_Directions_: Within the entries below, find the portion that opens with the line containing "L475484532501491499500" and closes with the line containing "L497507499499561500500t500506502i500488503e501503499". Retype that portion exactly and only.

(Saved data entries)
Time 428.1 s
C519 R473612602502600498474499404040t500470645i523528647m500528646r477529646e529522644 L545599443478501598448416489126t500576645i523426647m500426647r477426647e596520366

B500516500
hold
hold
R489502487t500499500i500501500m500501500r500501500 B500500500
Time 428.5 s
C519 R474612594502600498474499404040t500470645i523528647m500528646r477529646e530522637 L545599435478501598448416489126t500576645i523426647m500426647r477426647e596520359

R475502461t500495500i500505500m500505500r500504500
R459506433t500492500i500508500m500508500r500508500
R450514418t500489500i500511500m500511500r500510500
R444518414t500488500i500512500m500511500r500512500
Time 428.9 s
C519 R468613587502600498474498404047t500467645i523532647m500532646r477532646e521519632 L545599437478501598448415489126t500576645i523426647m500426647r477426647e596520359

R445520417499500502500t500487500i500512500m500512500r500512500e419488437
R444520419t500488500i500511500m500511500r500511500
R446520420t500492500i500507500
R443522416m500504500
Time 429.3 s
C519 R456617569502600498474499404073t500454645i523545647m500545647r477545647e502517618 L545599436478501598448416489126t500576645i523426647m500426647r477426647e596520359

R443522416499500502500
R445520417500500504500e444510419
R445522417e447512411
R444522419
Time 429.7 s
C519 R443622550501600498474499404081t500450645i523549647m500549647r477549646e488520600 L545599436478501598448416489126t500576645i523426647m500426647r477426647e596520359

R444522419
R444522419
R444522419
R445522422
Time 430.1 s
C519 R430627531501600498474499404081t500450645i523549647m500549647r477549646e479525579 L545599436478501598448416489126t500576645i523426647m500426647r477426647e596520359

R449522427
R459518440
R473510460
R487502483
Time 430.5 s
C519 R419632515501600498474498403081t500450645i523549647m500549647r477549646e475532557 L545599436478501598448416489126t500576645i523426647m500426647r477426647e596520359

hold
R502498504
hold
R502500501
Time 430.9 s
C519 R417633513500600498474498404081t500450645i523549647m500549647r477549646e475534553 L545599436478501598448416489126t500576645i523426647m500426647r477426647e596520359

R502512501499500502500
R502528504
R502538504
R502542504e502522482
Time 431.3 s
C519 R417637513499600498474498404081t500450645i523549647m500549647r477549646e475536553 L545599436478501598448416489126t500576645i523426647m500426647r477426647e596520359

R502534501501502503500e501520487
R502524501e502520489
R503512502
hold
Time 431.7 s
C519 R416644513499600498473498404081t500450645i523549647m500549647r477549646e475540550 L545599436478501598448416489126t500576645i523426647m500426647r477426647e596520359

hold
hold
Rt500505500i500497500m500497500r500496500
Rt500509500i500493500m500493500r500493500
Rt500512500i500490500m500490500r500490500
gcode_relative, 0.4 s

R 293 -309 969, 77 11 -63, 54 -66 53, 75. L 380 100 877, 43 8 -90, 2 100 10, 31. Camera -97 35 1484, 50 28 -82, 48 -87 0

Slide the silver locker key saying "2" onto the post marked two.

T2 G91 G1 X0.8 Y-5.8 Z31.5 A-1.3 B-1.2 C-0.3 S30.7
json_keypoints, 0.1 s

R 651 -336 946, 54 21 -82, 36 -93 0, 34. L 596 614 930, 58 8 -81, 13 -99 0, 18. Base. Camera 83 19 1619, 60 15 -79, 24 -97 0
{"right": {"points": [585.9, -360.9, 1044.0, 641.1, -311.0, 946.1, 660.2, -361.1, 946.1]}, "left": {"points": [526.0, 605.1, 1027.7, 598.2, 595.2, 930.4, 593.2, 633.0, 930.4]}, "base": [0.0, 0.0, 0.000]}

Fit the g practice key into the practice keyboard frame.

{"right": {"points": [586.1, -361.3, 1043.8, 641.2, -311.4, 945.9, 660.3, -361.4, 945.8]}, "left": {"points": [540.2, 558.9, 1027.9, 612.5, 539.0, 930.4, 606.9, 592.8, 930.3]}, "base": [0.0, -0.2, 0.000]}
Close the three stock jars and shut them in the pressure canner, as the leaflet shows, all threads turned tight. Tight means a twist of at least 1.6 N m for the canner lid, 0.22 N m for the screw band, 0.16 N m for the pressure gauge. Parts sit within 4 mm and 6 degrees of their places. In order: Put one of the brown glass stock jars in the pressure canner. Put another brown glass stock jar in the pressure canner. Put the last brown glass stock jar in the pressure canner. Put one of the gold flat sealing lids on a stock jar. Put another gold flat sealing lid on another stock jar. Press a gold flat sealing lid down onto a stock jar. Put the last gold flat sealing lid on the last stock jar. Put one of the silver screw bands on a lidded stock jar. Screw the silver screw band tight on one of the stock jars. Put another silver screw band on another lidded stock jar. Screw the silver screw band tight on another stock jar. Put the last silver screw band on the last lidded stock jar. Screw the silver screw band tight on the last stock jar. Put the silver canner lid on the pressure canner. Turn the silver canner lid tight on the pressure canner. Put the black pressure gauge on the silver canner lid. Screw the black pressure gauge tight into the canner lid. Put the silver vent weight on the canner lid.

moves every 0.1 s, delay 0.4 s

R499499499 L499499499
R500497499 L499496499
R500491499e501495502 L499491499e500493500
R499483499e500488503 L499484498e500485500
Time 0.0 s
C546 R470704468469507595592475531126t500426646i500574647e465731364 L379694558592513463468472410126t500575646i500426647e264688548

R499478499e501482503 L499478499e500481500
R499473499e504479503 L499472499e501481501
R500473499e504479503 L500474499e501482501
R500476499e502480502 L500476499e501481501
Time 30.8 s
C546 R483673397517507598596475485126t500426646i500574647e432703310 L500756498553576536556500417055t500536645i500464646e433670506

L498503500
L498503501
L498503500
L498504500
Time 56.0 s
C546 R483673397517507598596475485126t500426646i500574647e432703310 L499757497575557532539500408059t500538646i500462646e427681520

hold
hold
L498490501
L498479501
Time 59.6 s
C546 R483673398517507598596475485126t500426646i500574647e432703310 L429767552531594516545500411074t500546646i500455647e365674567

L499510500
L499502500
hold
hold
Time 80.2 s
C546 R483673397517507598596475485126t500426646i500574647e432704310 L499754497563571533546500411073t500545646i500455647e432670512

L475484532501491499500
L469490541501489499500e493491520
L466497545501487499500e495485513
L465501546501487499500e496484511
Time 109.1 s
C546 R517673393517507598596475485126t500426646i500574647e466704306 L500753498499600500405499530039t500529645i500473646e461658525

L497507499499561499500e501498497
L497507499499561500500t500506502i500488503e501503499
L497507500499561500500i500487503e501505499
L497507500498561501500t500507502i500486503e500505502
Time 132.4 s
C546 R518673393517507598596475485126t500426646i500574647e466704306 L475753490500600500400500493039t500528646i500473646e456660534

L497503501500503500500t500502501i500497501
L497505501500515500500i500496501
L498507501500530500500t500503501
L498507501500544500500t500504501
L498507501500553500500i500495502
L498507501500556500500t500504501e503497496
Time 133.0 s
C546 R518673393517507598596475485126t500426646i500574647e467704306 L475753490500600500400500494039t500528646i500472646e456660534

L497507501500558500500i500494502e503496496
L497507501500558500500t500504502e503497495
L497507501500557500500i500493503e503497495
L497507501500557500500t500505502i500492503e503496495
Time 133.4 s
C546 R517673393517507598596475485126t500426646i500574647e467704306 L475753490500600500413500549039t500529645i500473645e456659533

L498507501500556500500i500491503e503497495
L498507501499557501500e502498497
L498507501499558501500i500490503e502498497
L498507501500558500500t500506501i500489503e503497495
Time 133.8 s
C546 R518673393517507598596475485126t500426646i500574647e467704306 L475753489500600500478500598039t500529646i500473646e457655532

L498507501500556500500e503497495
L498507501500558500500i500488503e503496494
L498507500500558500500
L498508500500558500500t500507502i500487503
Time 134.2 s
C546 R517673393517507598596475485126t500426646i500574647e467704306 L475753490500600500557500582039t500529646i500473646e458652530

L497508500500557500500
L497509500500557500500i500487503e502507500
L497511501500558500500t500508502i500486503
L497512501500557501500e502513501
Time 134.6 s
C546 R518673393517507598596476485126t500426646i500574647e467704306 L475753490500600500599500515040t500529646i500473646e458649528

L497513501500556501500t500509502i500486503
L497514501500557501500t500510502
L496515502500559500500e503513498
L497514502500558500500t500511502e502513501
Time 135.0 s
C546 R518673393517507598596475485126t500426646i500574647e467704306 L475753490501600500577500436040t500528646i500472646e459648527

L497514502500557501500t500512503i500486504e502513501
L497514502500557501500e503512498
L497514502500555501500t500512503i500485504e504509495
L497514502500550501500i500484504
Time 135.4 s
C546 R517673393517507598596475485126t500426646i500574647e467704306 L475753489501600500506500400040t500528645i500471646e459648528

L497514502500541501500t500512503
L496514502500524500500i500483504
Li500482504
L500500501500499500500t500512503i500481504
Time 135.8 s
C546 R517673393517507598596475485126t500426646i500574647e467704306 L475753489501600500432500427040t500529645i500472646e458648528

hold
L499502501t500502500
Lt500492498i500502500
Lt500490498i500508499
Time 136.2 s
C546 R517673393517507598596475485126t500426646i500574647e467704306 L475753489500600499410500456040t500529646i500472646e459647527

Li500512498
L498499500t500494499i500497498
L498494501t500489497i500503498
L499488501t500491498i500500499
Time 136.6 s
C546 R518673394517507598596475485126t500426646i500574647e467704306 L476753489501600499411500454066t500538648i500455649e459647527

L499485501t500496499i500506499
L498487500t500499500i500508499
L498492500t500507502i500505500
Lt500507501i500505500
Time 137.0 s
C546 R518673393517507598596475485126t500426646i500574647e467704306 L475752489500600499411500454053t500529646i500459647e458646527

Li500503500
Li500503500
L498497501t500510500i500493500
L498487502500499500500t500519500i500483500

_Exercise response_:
L475484532501491499500
L469490541501489499500e493491520
L466497545501487499500e495485513
L465501546501487499500e496484511
Time 109.1 s
C546 R517673393517507598596475485126t500426646i500574647e466704306 L500753498499600500405499530039t500529645i500473646e461658525

L497507499499561499500e501498497
L497507499499561500500t500506502i500488503e501503499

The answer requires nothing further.